Wanita Kelahiran Semarang Jawa Tengah ini memiliki nama lengkap RINA SEPTIANINGRUM. Namun karena kelihaiannya dalam menyelesaikan berbagai masalah cinta, maka dirinya mendapat Julukan sebagai Rina Asmara. Nama ini kian melambung dan justru menjadi nama panggilannya sehari hari.

Orang mengenal Rina Asmara sebagai Parapsikolog, seorang konsultan spiritual khususnya masalah Cinta dan Rumah Tangga. Metode penyelesaian yang digunakan oleh Rina Asmara sangatlah mudah dan praktis, yakni menggunakan Ilmu Pengasihan. Tak heran bila orang orang juga mengenalnya sebagai Pakar Energi Pengasihan.

Tampilannya yang cantik nan anggun juga terkesan casual membuatnya nampak berbeda dari parapsikolog pada umumnya. Dimana seseorang dengan kemampuan spiritual yang lebih biasanya memiliki tampilan yang garang, serba hitam dan terkesan misterius.

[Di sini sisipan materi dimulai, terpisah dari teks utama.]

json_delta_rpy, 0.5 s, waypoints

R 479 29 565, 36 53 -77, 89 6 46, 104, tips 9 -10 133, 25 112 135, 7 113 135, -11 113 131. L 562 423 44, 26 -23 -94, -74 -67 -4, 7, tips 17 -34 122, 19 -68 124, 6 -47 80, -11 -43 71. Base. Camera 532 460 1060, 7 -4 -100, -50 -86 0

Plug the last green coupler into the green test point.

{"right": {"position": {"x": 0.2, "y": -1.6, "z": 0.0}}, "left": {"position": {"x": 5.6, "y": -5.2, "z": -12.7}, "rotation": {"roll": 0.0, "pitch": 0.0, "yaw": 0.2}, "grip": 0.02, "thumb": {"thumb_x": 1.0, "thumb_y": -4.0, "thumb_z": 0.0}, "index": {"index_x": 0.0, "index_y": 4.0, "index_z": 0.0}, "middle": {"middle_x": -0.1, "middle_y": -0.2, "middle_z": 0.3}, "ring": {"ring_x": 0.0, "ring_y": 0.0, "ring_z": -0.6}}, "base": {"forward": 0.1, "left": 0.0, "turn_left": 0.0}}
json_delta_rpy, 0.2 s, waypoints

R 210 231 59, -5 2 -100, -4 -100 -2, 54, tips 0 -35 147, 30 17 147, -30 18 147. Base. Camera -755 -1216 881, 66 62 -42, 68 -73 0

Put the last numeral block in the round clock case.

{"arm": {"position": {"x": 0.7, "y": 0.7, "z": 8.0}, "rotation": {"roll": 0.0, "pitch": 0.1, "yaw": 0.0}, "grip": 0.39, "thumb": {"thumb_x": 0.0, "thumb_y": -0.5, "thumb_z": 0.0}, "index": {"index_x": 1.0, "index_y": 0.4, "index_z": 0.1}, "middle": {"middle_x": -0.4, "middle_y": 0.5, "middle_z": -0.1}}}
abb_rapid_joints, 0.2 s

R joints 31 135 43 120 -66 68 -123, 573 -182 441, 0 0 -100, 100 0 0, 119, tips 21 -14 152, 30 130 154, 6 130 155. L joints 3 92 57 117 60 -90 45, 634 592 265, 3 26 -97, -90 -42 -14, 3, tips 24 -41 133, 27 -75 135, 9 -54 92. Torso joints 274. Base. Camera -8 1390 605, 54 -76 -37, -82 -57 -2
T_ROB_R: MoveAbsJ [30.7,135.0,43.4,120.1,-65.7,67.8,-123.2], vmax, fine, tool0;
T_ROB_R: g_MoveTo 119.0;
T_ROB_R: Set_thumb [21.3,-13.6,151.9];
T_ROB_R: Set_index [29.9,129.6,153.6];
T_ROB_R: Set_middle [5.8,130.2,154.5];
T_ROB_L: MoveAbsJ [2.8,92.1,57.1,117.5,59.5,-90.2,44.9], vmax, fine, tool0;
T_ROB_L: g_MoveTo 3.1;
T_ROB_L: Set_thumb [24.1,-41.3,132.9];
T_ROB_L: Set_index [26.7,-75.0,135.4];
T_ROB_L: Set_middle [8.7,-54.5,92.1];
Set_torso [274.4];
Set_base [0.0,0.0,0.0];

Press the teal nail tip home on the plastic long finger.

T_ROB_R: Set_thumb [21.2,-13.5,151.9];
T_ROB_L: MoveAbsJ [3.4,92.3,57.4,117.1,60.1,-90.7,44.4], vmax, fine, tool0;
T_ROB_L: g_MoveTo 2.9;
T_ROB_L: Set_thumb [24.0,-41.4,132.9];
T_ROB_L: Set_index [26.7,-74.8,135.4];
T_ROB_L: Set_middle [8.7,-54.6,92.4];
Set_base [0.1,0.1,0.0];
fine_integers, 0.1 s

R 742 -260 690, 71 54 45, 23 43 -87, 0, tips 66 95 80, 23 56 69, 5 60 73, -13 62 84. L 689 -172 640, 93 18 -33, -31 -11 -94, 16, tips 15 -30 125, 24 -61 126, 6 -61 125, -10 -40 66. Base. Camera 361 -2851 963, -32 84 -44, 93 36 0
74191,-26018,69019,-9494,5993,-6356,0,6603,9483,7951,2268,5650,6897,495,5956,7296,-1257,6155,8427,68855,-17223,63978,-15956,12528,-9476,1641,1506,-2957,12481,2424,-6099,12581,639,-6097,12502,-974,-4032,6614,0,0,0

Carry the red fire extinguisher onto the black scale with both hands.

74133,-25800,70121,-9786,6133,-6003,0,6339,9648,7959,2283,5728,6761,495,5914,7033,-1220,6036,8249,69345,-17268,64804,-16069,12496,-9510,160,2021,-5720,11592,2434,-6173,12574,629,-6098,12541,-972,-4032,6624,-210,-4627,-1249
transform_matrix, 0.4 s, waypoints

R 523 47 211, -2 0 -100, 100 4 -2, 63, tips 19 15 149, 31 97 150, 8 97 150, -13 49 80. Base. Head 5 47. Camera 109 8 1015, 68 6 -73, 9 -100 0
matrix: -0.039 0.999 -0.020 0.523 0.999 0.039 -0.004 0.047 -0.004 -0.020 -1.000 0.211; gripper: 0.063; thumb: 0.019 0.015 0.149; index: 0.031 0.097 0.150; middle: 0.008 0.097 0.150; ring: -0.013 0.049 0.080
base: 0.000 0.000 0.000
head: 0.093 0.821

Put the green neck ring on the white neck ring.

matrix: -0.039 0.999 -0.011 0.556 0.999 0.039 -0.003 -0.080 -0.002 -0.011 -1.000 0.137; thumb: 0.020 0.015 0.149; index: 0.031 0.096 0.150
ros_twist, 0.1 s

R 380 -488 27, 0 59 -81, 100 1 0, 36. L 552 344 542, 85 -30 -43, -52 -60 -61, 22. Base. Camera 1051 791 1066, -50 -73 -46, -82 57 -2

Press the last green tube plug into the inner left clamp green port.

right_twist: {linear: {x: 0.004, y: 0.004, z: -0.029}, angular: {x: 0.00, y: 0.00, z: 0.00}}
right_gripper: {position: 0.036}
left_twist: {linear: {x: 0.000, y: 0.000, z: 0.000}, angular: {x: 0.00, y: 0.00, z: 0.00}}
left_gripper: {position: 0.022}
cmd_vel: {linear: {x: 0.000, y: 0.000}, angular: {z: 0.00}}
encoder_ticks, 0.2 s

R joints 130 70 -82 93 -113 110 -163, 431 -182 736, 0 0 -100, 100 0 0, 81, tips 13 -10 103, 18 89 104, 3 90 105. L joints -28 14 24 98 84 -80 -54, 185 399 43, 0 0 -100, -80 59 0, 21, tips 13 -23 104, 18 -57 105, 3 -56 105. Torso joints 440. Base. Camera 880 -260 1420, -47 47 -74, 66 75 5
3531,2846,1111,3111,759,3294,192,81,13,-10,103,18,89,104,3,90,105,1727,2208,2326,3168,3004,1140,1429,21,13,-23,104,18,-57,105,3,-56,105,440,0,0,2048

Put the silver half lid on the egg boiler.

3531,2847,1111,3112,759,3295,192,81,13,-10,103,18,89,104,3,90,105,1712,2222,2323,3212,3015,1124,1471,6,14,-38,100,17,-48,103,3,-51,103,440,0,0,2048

Rina Asmara memilih tampilan yang modern karena baginya, ilmu spiritual dan supranatural bukanlah suatu hal yang menyeramkan. Justru, ilmu ini adalah ilmu yang sangat fleksibel dan bisa digunakan hingga kapanpun. Pembawaan yang modern ini membuat orang tidak merasa takut untuk berkonsultasi.

Beliau membawa sebuah pemahaman yang lebih mudah dicerna dan dipahami oleh banyak orang. Bahkan orang yang masih awam dalam bidang spiritual atau supranatural sekalipun.

KELAHIRAN RINA ASMARA LANGSUNG MEMBAWA BAKAT SPIRITUAL

Kemampuan Spiritual dan Supranatural yang dia miliki saat ini ternyata sudah nampak sejak beliau kecil. Rina Asmara, bayi kecil yang hanya 7 bulan dalam kandungan sang ibu ini sungguh membuat keluarganya seperti mendapatkan anugerah. Betapa tidak?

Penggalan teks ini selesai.